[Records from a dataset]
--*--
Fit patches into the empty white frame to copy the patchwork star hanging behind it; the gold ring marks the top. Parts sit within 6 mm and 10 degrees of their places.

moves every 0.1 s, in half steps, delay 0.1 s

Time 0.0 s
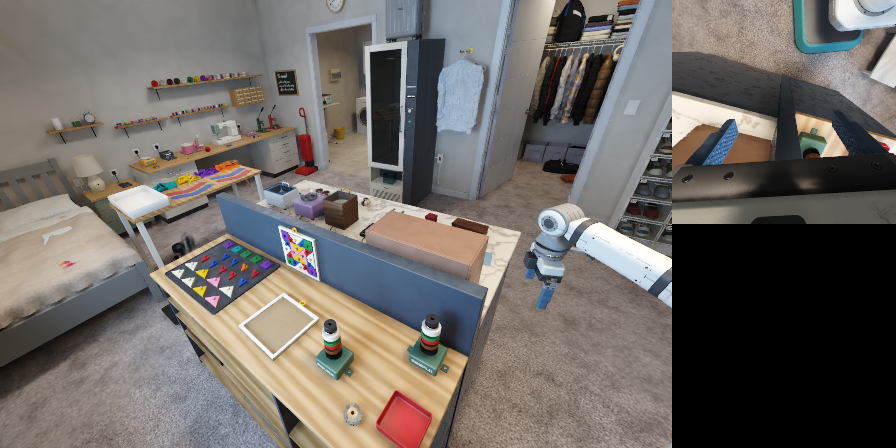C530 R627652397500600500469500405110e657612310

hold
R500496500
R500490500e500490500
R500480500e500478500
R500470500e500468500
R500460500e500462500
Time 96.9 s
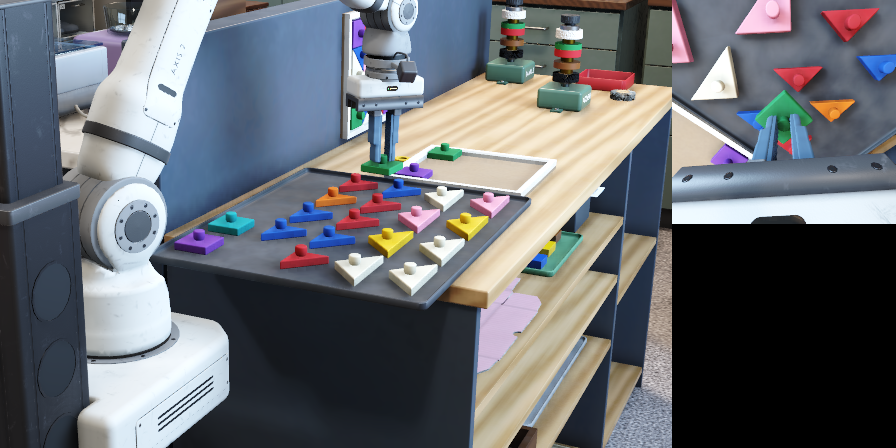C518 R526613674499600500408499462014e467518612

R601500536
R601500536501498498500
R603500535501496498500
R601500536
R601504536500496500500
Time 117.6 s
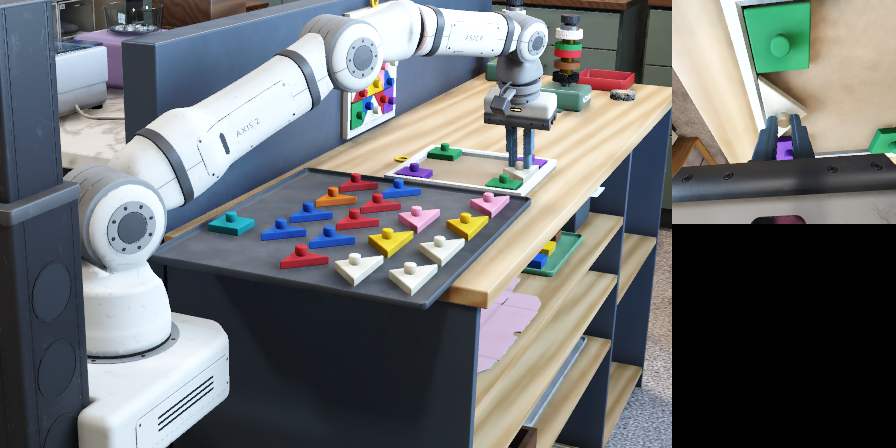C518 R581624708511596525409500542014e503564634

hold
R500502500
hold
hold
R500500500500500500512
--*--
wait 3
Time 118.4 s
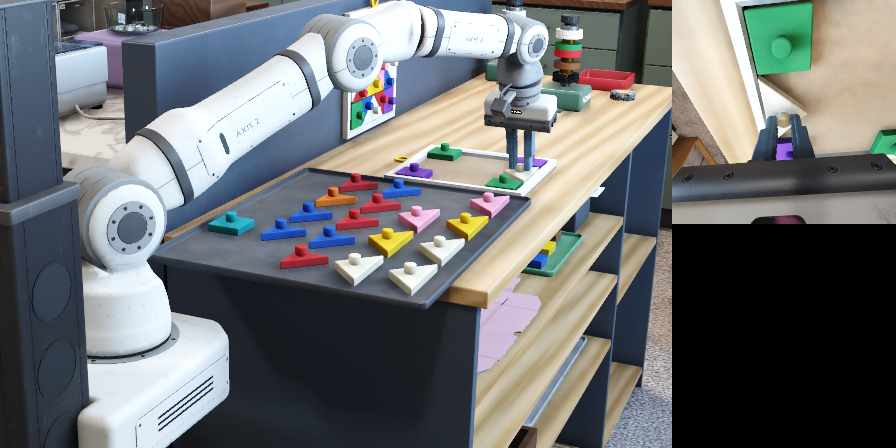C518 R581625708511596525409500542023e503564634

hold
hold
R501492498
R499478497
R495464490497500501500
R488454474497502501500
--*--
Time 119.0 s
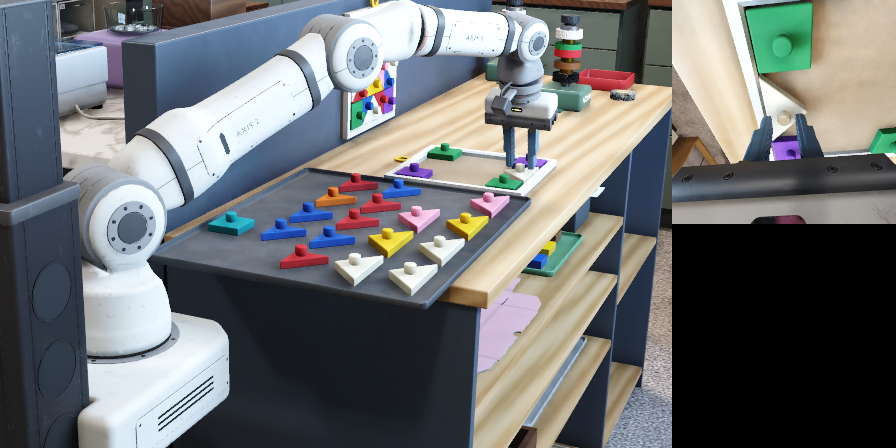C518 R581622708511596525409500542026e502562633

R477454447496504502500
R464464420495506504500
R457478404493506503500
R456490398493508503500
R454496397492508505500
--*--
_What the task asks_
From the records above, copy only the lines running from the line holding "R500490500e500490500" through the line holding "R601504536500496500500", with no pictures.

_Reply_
R500490500e500490500
R500480500e500478500
R500470500e500468500
R500460500e500462500
Time 96.9 s
C518 R526613674499600500408499462014e467518612

R601500536
R601500536501498498500
R603500535501496498500
R601500536
R601504536500496500500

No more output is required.